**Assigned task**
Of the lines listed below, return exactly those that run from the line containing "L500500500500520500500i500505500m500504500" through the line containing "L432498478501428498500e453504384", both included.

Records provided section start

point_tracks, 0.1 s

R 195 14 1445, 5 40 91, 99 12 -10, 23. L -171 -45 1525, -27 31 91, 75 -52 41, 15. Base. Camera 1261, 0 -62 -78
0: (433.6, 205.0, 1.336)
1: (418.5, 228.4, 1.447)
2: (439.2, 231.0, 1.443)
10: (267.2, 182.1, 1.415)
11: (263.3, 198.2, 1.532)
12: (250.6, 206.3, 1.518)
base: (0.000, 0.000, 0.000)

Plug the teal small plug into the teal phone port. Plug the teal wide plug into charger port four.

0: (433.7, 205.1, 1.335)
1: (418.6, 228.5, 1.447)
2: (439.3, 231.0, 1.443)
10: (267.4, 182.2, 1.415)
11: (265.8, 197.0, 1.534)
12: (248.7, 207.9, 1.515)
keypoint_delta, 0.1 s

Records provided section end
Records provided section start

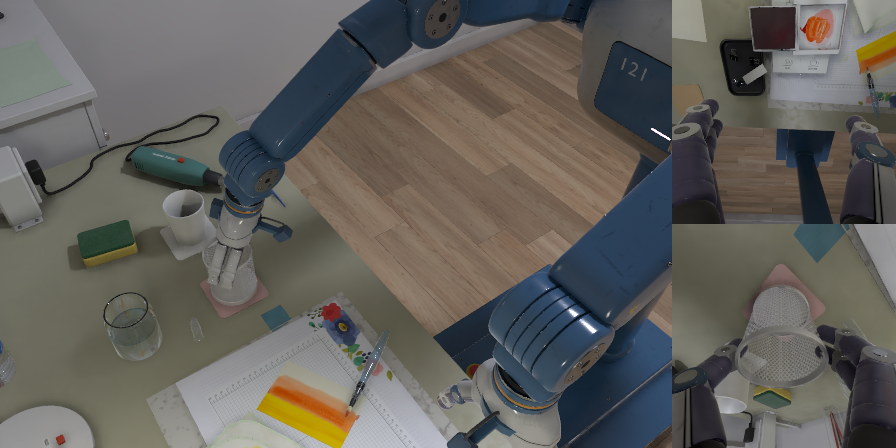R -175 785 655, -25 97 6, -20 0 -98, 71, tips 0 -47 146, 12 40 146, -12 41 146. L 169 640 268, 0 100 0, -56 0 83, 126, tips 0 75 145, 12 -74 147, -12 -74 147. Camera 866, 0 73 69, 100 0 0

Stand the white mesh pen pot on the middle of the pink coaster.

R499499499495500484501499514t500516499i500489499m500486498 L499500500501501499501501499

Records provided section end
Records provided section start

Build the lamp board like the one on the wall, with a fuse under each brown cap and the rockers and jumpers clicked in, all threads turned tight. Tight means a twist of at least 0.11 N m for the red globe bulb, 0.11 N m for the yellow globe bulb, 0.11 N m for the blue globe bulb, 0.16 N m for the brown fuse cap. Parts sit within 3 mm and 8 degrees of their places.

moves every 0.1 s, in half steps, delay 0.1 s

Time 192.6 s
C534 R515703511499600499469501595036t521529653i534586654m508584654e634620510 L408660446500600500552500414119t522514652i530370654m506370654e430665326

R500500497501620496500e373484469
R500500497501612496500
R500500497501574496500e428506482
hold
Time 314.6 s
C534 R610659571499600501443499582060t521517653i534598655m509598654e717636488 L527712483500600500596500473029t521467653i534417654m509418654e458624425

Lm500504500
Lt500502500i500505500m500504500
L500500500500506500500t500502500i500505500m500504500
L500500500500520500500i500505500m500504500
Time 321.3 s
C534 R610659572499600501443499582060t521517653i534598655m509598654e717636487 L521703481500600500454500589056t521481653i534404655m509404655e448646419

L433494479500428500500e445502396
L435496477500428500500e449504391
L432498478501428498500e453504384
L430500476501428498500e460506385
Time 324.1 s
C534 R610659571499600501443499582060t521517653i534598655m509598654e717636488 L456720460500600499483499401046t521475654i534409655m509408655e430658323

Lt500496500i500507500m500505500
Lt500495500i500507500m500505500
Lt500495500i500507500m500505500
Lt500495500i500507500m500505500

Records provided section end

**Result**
L500500500500520500500i500505500m500504500
Time 321.3 s
C534 R610659572499600501443499582060t521517653i534598655m509598654e717636487 L521703481500600500454500589056t521481653i534404655m509404655e448646419

L433494479500428500500e445502396
L435496477500428500500e449504391
L432498478501428498500e453504384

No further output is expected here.